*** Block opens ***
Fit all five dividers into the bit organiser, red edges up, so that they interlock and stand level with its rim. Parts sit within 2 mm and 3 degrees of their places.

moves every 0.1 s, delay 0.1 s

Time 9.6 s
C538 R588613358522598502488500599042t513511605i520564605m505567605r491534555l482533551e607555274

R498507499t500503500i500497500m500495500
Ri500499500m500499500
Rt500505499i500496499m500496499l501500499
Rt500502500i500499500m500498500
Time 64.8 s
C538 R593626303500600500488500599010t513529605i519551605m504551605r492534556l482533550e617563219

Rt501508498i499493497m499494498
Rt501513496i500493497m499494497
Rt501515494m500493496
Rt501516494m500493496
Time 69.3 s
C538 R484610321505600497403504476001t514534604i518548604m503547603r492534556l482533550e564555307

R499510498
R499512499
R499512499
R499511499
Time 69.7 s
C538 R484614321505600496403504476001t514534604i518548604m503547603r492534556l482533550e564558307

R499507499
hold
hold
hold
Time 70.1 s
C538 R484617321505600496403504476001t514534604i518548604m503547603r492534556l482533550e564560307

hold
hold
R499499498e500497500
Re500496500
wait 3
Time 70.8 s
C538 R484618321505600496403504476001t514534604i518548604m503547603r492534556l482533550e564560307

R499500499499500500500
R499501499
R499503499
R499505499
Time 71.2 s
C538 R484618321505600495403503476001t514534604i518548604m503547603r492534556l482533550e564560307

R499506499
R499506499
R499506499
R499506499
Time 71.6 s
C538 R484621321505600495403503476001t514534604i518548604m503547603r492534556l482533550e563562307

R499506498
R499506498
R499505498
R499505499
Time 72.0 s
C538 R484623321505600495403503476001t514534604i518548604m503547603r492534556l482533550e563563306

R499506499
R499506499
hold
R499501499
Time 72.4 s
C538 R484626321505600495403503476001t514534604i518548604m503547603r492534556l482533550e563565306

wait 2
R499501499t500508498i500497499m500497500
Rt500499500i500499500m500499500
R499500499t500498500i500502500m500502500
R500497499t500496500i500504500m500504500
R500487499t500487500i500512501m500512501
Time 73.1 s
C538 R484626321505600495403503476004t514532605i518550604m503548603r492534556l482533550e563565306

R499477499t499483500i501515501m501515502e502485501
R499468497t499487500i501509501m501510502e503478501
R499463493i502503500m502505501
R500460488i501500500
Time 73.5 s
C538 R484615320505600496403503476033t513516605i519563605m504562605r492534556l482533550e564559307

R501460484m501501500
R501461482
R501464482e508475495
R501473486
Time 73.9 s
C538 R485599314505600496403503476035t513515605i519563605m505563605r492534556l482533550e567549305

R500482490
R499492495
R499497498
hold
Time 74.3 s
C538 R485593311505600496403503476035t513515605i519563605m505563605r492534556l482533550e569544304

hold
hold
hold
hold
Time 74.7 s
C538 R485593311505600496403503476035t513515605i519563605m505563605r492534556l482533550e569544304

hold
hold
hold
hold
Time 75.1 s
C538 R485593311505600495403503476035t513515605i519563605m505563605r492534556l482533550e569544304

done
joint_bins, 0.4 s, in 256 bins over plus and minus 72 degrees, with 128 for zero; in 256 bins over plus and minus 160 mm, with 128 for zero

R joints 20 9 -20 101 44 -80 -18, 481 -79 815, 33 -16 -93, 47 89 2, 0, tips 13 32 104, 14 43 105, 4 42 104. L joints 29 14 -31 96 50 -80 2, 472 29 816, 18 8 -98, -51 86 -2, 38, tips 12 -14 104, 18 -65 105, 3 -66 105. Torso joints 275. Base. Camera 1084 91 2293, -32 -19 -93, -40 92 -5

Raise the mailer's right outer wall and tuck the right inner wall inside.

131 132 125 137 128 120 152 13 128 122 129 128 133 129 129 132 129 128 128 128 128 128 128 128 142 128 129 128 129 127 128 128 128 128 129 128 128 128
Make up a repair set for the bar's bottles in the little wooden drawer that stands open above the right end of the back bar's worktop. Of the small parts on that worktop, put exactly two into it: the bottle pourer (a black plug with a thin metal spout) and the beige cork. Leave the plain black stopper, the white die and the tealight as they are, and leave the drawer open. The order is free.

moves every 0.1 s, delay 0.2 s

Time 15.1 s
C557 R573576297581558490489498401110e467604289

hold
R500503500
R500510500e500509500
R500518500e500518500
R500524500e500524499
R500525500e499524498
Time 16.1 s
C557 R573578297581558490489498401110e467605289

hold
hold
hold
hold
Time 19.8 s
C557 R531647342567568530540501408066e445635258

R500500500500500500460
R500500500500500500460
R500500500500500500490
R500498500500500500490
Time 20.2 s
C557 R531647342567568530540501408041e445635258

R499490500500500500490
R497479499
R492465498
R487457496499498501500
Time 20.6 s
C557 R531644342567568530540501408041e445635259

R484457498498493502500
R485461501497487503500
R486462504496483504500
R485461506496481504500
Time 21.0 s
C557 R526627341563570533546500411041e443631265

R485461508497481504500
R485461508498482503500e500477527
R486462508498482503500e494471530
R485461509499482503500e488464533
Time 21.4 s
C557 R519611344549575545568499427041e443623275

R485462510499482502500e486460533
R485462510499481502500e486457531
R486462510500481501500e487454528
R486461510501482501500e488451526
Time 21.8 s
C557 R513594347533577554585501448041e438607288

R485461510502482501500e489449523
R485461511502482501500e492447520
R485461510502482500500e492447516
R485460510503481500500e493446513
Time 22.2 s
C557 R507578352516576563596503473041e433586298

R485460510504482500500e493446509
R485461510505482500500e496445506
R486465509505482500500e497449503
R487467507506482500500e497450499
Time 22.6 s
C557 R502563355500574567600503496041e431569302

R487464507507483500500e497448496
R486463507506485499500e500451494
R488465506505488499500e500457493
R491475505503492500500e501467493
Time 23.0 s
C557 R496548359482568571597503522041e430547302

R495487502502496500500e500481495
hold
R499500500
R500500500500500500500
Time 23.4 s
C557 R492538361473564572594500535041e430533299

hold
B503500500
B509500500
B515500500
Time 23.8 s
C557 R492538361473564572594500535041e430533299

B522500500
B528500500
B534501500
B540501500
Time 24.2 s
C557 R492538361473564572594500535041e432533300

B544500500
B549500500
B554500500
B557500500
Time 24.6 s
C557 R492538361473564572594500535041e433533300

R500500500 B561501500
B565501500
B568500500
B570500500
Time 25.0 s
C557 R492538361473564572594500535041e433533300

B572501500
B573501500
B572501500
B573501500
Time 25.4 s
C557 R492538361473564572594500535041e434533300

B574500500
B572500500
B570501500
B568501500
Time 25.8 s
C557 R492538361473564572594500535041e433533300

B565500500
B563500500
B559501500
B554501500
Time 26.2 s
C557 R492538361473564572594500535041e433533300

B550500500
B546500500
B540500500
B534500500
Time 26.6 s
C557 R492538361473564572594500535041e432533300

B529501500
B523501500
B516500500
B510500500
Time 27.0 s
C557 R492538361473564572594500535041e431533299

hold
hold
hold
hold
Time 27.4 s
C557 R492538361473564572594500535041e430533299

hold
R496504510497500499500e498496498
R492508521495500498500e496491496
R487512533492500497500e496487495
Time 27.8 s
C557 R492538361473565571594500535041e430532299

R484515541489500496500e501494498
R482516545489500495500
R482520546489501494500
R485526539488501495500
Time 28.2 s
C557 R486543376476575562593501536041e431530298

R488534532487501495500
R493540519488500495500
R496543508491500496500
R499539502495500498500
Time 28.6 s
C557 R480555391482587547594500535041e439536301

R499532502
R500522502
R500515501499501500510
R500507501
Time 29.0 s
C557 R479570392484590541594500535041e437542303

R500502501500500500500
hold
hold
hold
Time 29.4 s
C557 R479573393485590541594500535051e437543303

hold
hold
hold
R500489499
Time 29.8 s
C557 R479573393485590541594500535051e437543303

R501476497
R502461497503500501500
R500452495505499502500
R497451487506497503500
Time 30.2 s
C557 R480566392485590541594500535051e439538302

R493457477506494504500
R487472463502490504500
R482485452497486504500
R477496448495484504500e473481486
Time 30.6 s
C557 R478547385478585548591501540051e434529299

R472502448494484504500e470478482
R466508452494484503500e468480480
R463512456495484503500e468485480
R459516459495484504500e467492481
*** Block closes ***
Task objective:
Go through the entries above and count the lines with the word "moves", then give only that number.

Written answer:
2